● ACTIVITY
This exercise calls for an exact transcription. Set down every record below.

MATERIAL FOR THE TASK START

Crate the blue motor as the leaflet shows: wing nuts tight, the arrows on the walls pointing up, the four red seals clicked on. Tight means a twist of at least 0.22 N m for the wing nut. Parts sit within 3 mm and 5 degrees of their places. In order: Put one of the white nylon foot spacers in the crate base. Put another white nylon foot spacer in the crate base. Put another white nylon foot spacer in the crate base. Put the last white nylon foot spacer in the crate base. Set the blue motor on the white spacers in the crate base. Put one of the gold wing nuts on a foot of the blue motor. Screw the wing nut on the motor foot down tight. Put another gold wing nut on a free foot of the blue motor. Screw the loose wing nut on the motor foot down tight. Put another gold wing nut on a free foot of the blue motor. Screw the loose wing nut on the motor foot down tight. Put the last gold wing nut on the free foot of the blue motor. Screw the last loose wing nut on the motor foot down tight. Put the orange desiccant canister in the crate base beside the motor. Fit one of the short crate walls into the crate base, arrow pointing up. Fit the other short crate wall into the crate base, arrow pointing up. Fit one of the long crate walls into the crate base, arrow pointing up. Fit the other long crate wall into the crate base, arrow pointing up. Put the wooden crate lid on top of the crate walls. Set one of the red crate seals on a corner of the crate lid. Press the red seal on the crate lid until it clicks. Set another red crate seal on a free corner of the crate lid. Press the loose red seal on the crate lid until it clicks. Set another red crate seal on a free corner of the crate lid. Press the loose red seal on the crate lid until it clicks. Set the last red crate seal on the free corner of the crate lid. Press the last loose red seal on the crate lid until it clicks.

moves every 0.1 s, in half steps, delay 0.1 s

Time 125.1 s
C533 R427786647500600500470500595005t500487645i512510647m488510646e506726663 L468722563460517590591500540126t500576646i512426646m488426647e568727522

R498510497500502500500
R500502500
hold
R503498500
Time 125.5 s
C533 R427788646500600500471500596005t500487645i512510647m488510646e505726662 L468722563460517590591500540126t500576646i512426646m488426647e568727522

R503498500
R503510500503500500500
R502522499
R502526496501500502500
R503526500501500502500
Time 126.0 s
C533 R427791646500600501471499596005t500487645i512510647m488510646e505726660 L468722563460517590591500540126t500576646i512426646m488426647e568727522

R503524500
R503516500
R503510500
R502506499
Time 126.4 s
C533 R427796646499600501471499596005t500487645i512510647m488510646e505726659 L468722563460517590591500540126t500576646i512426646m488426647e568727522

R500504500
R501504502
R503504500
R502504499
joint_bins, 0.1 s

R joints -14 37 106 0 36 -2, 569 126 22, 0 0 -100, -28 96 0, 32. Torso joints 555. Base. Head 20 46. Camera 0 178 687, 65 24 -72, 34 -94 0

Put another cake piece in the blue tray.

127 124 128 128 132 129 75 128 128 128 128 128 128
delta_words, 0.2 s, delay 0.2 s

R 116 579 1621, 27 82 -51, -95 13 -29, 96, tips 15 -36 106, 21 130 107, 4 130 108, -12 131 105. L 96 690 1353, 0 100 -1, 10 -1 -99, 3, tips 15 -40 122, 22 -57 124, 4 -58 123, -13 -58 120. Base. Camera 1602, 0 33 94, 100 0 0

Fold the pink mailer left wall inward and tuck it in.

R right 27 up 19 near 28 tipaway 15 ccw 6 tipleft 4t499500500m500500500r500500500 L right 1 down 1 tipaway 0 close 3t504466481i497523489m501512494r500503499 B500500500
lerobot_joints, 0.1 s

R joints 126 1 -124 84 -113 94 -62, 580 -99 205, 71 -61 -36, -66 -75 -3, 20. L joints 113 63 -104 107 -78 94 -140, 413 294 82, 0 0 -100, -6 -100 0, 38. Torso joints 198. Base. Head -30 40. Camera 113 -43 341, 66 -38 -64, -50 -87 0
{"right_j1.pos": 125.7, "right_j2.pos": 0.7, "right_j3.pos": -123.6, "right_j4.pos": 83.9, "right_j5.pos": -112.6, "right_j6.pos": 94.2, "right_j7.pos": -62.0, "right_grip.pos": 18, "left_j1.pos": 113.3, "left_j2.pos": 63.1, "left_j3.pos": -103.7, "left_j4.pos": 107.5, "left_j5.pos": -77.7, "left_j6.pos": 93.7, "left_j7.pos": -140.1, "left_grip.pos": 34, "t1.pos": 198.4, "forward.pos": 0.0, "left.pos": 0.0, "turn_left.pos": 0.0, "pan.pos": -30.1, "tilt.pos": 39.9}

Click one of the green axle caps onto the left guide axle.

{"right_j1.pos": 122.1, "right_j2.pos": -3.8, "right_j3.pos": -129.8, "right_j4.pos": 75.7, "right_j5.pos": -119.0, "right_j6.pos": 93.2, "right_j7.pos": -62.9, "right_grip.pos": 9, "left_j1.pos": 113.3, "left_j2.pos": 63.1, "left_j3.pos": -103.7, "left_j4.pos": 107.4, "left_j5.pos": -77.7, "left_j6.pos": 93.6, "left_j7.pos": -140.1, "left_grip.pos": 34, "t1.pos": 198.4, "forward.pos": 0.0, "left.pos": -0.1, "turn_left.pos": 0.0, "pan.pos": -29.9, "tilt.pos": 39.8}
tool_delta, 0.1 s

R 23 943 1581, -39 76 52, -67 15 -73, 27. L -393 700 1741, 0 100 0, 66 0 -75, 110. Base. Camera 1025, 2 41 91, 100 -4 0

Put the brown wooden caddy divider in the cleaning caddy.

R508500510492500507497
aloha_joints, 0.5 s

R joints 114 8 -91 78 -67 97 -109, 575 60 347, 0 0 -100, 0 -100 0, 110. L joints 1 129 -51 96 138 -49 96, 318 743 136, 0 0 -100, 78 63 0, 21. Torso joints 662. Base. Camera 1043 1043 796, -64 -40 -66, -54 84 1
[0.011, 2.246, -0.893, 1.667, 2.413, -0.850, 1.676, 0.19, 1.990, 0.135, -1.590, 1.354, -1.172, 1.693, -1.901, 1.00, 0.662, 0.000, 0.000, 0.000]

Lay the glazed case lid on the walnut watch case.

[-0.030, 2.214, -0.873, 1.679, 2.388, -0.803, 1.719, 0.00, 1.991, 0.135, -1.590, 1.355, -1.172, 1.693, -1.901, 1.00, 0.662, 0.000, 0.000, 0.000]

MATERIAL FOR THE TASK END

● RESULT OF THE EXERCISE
Crate the blue motor as the leaflet shows: wing nuts tight, the arrows on the walls pointing up, the four red seals clicked on. Tight means a twist of at least 0.22 N m for the wing nut. Parts sit within 3 mm and 5 degrees of their places. In order: Put one of the white nylon foot spacers in the crate base. Put another white nylon foot spacer in the crate base. Put another white nylon foot spacer in the crate base. Put the last white nylon foot spacer in the crate base. Set the blue motor on the white spacers in the crate base. Put one of the gold wing nuts on a foot of the blue motor. Screw the wing nut on the motor foot down tight. Put another gold wing nut on a free foot of the blue motor. Screw the loose wing nut on the motor foot down tight. Put another gold wing nut on a free foot of the blue motor. Screw the loose wing nut on the motor foot down tight. Put the last gold wing nut on the free foot of the blue motor. Screw the last loose wing nut on the motor foot down tight. Put the orange desiccant canister in the crate base beside the motor. Fit one of the short crate walls into the crate base, arrow pointing up. Fit the other short crate wall into the crate base, arrow pointing up. Fit one of the long crate walls into the crate base, arrow pointing up. Fit the other long crate wall into the crate base, arrow pointing up. Put the wooden crate lid on top of the crate walls. Set one of the red crate seals on a corner of the crate lid. Press the red seal on the crate lid until it clicks. Set another red crate seal on a free corner of the crate lid. Press the loose red seal on the crate lid until it clicks. Set another red crate seal on a free corner of the crate lid. Press the loose red seal on the crate lid until it clicks. Set the last red crate seal on the free corner of the crate lid. Press the last loose red seal on the crate lid until it clicks.

moves every 0.1 s, in half steps, delay 0.1 s

Time 125.1 s
C533 R427786647500600500470500595005t500487645i512510647m488510646e506726663 L468722563460517590591500540126t500576646i512426646m488426647e568727522

R498510497500502500500
R500502500
hold
R503498500
Time 125.5 s
C533 R427788646500600500471500596005t500487645i512510647m488510646e505726662 L468722563460517590591500540126t500576646i512426646m488426647e568727522

R503498500
R503510500503500500500
R502522499
R502526496501500502500
R503526500501500502500
Time 126.0 s
C533 R427791646500600501471499596005t500487645i512510647m488510646e505726660 L468722563460517590591500540126t500576646i512426646m488426647e568727522

R503524500
R503516500
R503510500
R502506499
Time 126.4 s
C533 R427796646499600501471499596005t500487645i512510647m488510646e505726659 L468722563460517590591500540126t500576646i512426646m488426647e568727522

R500504500
R501504502
R503504500
R502504499
joint_bins, 0.1 s

R joints -14 37 106 0 36 -2, 569 126 22, 0 0 -100, -28 96 0, 32. Torso joints 555. Base. Head 20 46. Camera 0 178 687, 65 24 -72, 34 -94 0

Put another cake piece in the blue tray.

127 124 128 128 132 129 75 128 128 128 128 128 128
delta_words, 0.2 s, delay 0.2 s

R 116 579 1621, 27 82 -51, -95 13 -29, 96, tips 15 -36 106, 21 130 107, 4 130 108, -12 131 105. L 96 690 1353, 0 100 -1, 10 -1 -99, 3, tips 15 -40 122, 22 -57 124, 4 -58 123, -13 -58 120. Base. Camera 1602, 0 33 94, 100 0 0

Fold the pink mailer left wall inward and tuck it in.

R right 27 up 19 near 28 tipaway 15 ccw 6 tipleft 4t499500500m500500500r500500500 L right 1 down 1 tipaway 0 close 3t504466481i497523489m501512494r500503499 B500500500
lerobot_joints, 0.1 s

R joints 126 1 -124 84 -113 94 -62, 580 -99 205, 71 -61 -36, -66 -75 -3, 20. L joints 113 63 -104 107 -78 94 -140, 413 294 82, 0 0 -100, -6 -100 0, 38. Torso joints 198. Base. Head -30 40. Camera 113 -43 341, 66 -38 -64, -50 -87 0
{"right_j1.pos": 125.7, "right_j2.pos": 0.7, "right_j3.pos": -123.6, "right_j4.pos": 83.9, "right_j5.pos": -112.6, "right_j6.pos": 94.2, "right_j7.pos": -62.0, "right_grip.pos": 18, "left_j1.pos": 113.3, "left_j2.pos": 63.1, "left_j3.pos": -103.7, "left_j4.pos": 107.5, "left_j5.pos": -77.7, "left_j6.pos": 93.7, "left_j7.pos": -140.1, "left_grip.pos": 34, "t1.pos": 198.4, "forward.pos": 0.0, "left.pos": 0.0, "turn_left.pos": 0.0, "pan.pos": -30.1, "tilt.pos": 39.9}

Click one of the green axle caps onto the left guide axle.

{"right_j1.pos": 122.1, "right_j2.pos": -3.8, "right_j3.pos": -129.8, "right_j4.pos": 75.7, "right_j5.pos": -119.0, "right_j6.pos": 93.2, "right_j7.pos": -62.9, "right_grip.pos": 9, "left_j1.pos": 113.3, "left_j2.pos": 63.1, "left_j3.pos": -103.7, "left_j4.pos": 107.4, "left_j5.pos": -77.7, "left_j6.pos": 93.6, "left_j7.pos": -140.1, "left_grip.pos": 34, "t1.pos": 198.4, "forward.pos": 0.0, "left.pos": -0.1, "turn_left.pos": 0.0, "pan.pos": -29.9, "tilt.pos": 39.8}
tool_delta, 0.1 s

R 23 943 1581, -39 76 52, -67 15 -73, 27. L -393 700 1741, 0 100 0, 66 0 -75, 110. Base. Camera 1025, 2 41 91, 100 -4 0

Put the brown wooden caddy divider in the cleaning caddy.

R508500510492500507497
aloha_joints, 0.5 s

R joints 114 8 -91 78 -67 97 -109, 575 60 347, 0 0 -100, 0 -100 0, 110. L joints 1 129 -51 96 138 -49 96, 318 743 136, 0 0 -100, 78 63 0, 21. Torso joints 662. Base. Camera 1043 1043 796, -64 -40 -66, -54 84 1
[0.011, 2.246, -0.893, 1.667, 2.413, -0.850, 1.676, 0.19, 1.990, 0.135, -1.590, 1.354, -1.172, 1.693, -1.901, 1.00, 0.662, 0.000, 0.000, 0.000]

Lay the glazed case lid on the walnut watch case.

[-0.030, 2.214, -0.873, 1.679, 2.388, -0.803, 1.719, 0.00, 1.991, 0.135, -1.590, 1.355, -1.172, 1.693, -1.901, 1.00, 0.662, 0.000, 0.000, 0.000]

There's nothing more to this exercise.